Un dépouillement d'abord dicté par les contraintes logistiques inhérentes à la détention après deux précédents spectacles, «Désordre d'un futur passé» en 2015 et «Marius» en 2017, qui étaient «extrêmement ambitieux et lourds sur un plan technique», explique Joël Pommerat.

«Donc +Amours+ a été fait dans cette forme très légère, très dépouillée, sans décor, sans costumes» puisqu'il fallait faire «un objet le plus discret et simple possible» afin de continuer à travailler dans le milieu carcéral, poursuit-il.

- «Virginité» -

«Amours (2)» ne conserve qu'une dizaine de textes, tirés de trois précédents spectacles de Joël Pommerat, pour cinq à six comédiens quand la première version en comptait environ le double.

Parmi eux, deux anciens détenus: Redwane Rajel, qui a déjà joué sous la direction d'Olivier Py au Festival d'Avignon, et Jean Ruimi, l'homme à l'initiative de la troupe formée à la prison d'Arles. Ils sont accompagnés de trois comédiennes professionnelles.

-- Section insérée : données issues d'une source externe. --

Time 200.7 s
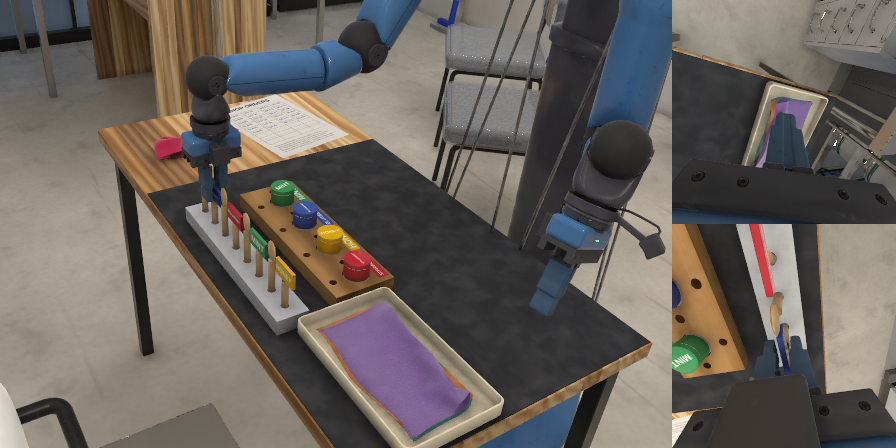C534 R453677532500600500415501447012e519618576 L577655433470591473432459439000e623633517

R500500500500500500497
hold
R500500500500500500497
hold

«La plupart des gens avec qui on a construit cette équipe ne sont jamais allés voir un spectacle de théâtre. Donc on a fabriqué du théâtre en toute innocence, en toute virginité», raconte Joël Pommerat, 58 ans, dont chacune des créations fait salle comble à Paris.

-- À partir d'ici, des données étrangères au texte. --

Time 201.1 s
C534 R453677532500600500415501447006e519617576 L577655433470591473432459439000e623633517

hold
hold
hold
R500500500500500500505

«Dans le fond, c'est ça qui m'a retenu, cet engouement. Les gens avec qui on a bossé, ce sont les plus gros travailleurs que j'ai rencontrés. Des passionnés et des amoureux du travail», confesse-t-il, décrivant une expérience loin de l'entre-soi théâtral, ce «petit monde de gens qui se ressemblent».

Pour la tournée, qui devrait débuter en septembre, Joël Pommerat imagine jouer «Amours (2)» dans une boucherie, un casino, un gymnase, une paroisse même. «A partir du moment où on arrive à faire une configuration comme celle-ci, à peu près, on peut jouer n'importe où».

«Le grand principe, c'est de garder cette intimité: faire du théâtre pour un petit nombre de spectateurs pour pouvoir aller le plus possible dans la proximité», ajoute-t-il.

N'importe où sauf peut-être sur un plateau de théâtre: «C'est bien d'être à un endroit neutre où le théâtre n'est pas attendu».